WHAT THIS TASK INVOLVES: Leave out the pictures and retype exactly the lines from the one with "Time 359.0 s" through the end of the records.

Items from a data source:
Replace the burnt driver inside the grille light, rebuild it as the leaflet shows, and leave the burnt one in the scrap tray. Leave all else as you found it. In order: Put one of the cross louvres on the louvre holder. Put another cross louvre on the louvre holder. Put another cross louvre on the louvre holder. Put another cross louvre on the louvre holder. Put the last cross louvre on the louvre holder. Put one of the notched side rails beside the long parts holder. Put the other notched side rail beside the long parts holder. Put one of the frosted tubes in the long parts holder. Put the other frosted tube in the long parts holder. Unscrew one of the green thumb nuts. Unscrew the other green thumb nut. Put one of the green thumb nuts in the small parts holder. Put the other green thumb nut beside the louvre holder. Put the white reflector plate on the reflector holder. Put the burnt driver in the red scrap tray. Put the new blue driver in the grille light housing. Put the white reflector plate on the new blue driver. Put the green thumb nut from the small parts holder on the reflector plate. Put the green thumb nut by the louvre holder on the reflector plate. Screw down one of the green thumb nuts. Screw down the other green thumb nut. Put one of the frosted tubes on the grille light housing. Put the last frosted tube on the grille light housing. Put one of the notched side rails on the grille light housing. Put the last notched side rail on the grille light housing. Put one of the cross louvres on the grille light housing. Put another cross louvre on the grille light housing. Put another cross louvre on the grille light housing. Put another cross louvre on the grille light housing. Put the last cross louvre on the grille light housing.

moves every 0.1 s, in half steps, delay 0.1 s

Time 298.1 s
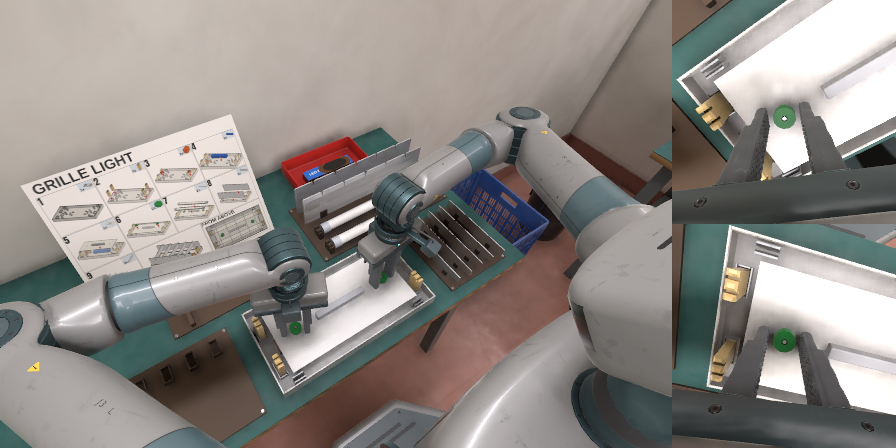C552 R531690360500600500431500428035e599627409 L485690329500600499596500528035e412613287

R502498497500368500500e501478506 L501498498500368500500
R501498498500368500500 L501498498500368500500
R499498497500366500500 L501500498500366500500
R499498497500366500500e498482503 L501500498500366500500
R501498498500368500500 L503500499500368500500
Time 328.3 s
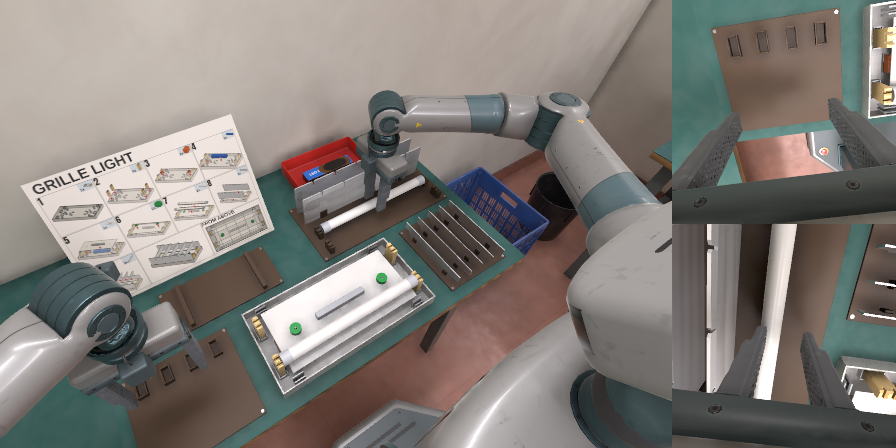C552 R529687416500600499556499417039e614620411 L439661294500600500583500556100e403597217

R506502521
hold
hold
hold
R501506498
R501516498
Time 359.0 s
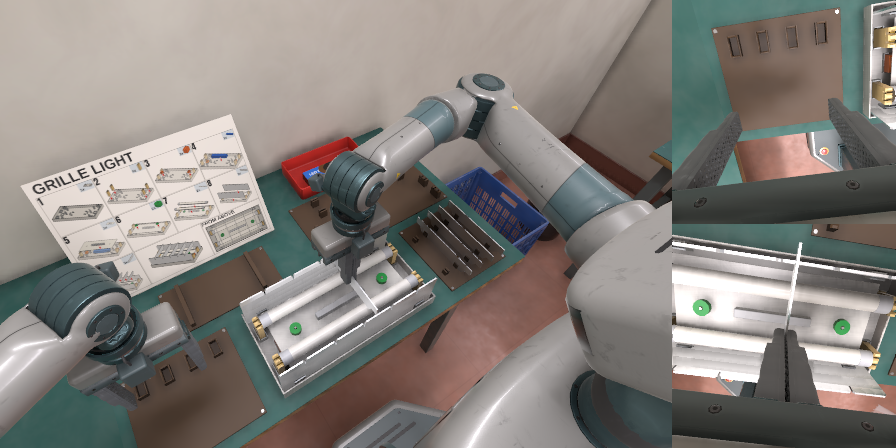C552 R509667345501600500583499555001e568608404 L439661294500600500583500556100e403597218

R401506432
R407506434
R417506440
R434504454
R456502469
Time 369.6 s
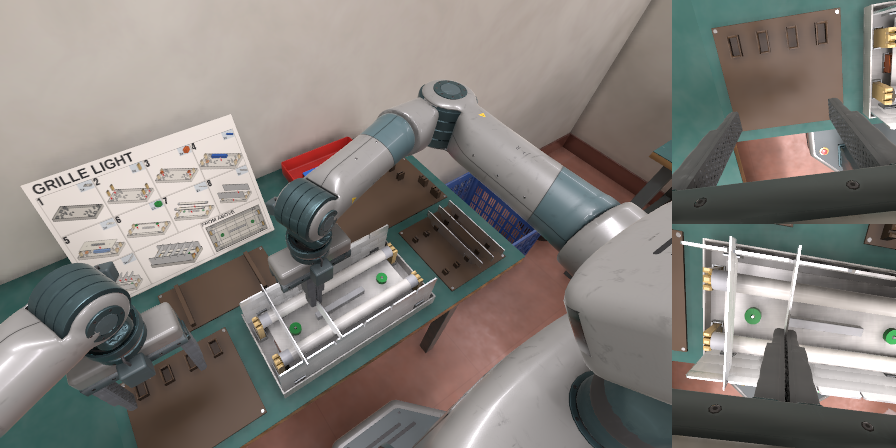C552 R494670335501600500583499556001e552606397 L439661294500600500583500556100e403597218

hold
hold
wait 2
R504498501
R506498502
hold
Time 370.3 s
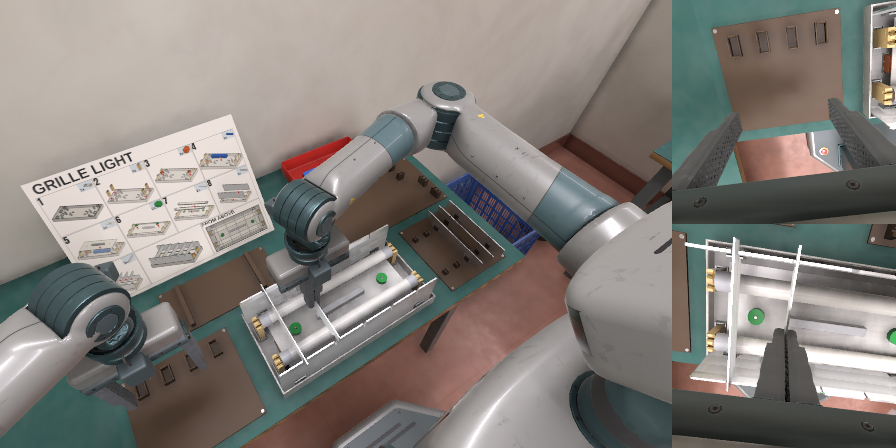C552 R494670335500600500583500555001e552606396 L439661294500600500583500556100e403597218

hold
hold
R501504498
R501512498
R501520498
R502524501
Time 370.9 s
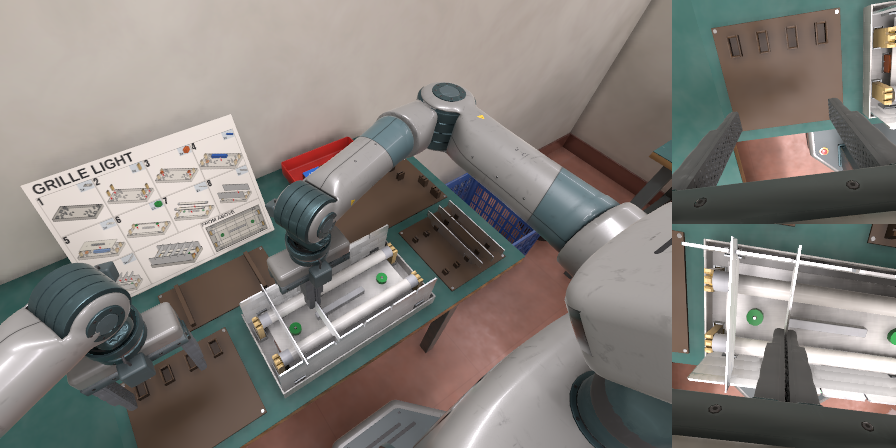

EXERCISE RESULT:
Time 359.0 s
C552 R509667345501600500583499555001e568608404 L439661294500600500583500556100e403597218

R401506432
R407506434
R417506440
R434504454
R456502469
Time 369.6 s
C552 R494670335501600500583499556001e552606397 L439661294500600500583500556100e403597218

hold
hold
wait 2
R504498501
R506498502
hold
Time 370.3 s
C552 R494670335500600500583500555001e552606396 L439661294500600500583500556100e403597218

hold
hold
R501504498
R501512498
R501520498
R502524501
Time 370.9 s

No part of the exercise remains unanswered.